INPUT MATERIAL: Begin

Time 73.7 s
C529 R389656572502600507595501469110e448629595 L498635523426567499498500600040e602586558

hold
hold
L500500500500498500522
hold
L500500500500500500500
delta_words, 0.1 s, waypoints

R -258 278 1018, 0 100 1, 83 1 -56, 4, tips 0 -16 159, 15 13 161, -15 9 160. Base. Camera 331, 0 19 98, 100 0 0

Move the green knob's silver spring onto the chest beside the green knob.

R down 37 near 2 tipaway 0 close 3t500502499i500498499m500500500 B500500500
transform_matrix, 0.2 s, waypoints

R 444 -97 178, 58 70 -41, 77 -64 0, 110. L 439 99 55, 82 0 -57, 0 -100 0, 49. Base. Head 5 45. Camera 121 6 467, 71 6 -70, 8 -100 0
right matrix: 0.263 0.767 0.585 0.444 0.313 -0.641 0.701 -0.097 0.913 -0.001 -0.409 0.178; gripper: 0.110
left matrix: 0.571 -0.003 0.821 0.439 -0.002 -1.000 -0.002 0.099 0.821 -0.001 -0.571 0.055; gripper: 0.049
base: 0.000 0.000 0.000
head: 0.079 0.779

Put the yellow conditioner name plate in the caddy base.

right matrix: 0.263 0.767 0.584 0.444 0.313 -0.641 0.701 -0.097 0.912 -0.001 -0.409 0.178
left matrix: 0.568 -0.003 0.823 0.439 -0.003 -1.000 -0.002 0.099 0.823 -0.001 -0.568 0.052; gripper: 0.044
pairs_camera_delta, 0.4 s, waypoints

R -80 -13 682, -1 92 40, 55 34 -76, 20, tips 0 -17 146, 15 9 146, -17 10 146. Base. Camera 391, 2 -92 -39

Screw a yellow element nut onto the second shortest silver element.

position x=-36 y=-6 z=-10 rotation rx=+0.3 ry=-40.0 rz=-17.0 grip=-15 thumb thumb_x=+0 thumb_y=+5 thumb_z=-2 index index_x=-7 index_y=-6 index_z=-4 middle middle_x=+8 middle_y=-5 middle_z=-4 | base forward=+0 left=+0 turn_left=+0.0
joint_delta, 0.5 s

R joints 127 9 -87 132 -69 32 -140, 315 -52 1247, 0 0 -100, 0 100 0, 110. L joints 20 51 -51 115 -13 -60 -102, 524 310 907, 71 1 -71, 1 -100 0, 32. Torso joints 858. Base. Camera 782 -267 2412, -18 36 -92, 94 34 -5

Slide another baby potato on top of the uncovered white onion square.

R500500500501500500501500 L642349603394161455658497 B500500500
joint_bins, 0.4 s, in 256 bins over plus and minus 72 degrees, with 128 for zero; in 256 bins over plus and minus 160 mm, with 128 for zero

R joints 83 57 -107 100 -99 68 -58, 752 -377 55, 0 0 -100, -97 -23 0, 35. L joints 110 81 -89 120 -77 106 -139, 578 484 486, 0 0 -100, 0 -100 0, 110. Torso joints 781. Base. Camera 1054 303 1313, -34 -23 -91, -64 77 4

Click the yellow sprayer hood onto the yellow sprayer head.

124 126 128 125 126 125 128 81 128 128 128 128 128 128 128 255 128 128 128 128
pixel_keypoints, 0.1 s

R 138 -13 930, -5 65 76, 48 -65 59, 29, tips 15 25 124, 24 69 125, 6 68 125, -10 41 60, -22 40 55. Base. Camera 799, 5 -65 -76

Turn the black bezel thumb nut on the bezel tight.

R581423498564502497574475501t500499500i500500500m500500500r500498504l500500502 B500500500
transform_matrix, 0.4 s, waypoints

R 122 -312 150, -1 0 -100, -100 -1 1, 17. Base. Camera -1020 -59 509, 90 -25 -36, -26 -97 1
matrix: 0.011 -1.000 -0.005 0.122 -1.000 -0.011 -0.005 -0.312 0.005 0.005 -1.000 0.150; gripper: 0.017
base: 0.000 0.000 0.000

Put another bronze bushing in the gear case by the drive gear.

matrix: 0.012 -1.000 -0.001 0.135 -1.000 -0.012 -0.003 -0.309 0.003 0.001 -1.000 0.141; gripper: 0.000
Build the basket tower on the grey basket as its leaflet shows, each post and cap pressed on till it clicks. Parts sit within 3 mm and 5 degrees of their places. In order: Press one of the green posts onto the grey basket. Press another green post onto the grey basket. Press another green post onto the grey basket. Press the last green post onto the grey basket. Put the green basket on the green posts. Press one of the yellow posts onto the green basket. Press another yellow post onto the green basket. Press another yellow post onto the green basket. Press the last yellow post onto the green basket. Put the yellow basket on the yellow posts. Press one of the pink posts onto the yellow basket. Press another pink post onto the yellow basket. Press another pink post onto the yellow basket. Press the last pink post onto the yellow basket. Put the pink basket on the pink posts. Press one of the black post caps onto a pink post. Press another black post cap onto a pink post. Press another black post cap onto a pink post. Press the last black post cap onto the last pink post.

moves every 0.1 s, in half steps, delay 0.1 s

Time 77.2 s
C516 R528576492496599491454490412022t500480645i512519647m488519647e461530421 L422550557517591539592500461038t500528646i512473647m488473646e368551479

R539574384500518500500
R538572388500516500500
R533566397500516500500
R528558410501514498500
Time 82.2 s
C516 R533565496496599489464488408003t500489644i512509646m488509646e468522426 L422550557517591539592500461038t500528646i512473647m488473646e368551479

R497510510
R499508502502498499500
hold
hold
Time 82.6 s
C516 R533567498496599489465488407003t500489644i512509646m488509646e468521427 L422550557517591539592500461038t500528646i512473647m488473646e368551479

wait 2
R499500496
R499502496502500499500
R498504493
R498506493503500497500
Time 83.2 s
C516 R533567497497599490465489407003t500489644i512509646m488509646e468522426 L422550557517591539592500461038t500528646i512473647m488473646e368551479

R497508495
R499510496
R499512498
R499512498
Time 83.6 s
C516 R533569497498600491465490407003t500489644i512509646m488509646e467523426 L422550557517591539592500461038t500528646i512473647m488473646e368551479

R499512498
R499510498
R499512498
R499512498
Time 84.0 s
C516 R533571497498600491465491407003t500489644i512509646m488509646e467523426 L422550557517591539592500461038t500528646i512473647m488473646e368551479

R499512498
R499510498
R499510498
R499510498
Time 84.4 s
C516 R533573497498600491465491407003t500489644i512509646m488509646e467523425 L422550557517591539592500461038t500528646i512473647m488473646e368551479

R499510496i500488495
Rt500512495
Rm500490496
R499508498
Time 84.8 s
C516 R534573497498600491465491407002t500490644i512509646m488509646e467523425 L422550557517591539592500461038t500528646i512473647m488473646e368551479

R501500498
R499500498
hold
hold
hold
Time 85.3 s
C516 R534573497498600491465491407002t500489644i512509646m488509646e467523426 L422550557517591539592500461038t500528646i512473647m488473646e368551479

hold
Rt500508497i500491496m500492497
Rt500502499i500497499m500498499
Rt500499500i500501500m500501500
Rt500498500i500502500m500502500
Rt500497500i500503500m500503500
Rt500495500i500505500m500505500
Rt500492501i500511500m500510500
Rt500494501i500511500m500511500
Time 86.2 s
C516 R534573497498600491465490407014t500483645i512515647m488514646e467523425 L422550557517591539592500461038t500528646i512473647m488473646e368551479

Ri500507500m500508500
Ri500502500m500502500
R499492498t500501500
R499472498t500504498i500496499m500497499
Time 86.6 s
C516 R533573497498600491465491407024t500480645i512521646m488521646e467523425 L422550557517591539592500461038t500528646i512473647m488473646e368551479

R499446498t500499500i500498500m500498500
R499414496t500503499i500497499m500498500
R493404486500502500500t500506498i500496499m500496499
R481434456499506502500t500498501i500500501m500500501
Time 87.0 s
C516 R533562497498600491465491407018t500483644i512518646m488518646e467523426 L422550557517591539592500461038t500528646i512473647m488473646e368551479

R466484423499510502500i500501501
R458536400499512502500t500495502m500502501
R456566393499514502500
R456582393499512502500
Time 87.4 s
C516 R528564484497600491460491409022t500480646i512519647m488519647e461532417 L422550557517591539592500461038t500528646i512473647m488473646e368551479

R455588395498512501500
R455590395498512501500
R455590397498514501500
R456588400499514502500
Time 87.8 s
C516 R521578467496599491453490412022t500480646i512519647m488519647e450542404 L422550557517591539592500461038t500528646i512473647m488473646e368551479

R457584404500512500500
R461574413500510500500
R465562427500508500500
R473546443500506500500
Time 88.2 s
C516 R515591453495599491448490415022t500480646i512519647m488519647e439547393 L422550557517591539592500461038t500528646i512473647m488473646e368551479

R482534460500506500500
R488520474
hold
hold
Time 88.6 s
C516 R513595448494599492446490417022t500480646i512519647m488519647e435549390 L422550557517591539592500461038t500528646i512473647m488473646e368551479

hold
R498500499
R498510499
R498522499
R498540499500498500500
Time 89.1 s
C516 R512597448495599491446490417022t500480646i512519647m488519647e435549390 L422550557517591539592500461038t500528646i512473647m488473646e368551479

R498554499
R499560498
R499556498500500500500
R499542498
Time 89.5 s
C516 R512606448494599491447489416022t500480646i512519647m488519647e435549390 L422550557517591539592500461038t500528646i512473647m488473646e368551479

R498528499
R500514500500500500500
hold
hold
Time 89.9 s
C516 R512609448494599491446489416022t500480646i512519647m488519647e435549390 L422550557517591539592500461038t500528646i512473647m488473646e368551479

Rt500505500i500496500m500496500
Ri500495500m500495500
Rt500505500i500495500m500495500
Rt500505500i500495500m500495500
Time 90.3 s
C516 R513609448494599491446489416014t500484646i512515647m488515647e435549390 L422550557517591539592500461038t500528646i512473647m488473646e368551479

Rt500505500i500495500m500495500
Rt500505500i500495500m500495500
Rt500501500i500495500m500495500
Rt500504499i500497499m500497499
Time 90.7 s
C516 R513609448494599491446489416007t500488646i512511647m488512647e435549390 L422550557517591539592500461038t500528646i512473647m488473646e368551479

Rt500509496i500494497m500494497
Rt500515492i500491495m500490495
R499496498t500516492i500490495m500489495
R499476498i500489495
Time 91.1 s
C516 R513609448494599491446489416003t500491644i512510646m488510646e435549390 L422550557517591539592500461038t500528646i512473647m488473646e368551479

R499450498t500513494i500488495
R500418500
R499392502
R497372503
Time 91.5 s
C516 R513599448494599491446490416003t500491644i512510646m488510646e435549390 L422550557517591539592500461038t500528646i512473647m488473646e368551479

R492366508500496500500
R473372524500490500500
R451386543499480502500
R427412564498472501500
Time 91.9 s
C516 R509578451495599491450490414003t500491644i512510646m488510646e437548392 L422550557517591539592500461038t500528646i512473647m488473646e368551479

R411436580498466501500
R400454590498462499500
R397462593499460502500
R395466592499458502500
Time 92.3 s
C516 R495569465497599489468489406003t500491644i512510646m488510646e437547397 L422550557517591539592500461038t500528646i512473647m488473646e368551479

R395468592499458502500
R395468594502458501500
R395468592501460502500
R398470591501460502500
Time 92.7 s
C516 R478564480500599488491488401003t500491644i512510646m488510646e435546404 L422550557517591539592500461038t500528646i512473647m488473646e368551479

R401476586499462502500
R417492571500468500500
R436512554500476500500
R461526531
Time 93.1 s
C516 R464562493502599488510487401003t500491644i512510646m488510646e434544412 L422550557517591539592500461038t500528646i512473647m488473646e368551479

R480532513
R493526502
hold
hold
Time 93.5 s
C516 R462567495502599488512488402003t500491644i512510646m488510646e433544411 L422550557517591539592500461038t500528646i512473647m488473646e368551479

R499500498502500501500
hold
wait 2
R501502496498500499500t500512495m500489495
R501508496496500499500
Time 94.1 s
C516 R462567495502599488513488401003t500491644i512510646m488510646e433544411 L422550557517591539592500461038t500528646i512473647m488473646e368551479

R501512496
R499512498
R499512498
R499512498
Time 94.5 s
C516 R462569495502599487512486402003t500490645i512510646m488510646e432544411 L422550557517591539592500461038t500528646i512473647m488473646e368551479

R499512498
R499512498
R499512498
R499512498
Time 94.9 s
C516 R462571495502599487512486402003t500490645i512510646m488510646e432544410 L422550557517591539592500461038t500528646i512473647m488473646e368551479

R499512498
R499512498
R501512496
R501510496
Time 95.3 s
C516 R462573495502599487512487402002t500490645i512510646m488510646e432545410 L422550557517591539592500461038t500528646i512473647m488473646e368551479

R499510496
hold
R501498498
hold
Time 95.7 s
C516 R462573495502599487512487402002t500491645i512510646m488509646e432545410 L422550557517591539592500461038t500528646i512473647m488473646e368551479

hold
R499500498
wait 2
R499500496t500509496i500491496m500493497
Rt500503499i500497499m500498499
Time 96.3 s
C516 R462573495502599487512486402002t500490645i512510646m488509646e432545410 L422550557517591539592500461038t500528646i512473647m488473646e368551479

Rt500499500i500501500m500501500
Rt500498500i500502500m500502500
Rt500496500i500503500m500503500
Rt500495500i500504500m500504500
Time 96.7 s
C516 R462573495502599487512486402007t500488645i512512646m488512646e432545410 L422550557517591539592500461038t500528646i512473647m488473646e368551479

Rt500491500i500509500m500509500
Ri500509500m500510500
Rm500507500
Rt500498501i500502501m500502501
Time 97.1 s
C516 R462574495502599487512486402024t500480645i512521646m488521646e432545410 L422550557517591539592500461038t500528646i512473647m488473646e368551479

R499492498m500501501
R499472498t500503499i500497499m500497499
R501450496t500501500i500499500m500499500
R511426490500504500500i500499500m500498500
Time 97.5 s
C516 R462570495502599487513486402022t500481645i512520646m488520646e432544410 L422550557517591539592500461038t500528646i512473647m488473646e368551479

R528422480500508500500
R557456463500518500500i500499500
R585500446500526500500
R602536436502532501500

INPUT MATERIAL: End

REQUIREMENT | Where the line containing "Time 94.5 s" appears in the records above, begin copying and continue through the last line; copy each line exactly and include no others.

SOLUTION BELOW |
Time 94.5 s
C516 R462569495502599487512486402003t500490645i512510646m488510646e432544411 L422550557517591539592500461038t500528646i512473647m488473646e368551479

R499512498
R499512498
R499512498
R499512498
Time 94.9 s
C516 R462571495502599487512486402003t500490645i512510646m488510646e432544410 L422550557517591539592500461038t500528646i512473647m488473646e368551479

R499512498
R499512498
R501512496
R501510496
Time 95.3 s
C516 R462573495502599487512487402002t500490645i512510646m488510646e432545410 L422550557517591539592500461038t500528646i512473647m488473646e368551479

R499510496
hold
R501498498
hold
Time 95.7 s
C516 R462573495502599487512487402002t500491645i512510646m488509646e432545410 L422550557517591539592500461038t500528646i512473647m488473646e368551479

hold
R499500498
wait 2
R499500496t500509496i500491496m500493497
Rt500503499i500497499m500498499
Time 96.3 s
C516 R462573495502599487512486402002t500490645i512510646m488509646e432545410 L422550557517591539592500461038t500528646i512473647m488473646e368551479

Rt500499500i500501500m500501500
Rt500498500i500502500m500502500
Rt500496500i500503500m500503500
Rt500495500i500504500m500504500
Time 96.7 s
C516 R462573495502599487512486402007t500488645i512512646m488512646e432545410 L422550557517591539592500461038t500528646i512473647m488473646e368551479

Rt500491500i500509500m500509500
Ri500509500m500510500
Rm500507500
Rt500498501i500502501m500502501
Time 97.1 s
C516 R462574495502599487512486402024t500480645i512521646m488521646e432545410 L422550557517591539592500461038t500528646i512473647m488473646e368551479

R499492498m500501501
R499472498t500503499i500497499m500497499
R501450496t500501500i500499500m500499500
R511426490500504500500i500499500m500498500
Time 97.5 s
C516 R462570495502599487513486402022t500481645i512520646m488520646e432544410 L422550557517591539592500461038t500528646i512473647m488473646e368551479

R528422480500508500500
R557456463500518500500i500499500
R585500446500526500500
R602536436502532501500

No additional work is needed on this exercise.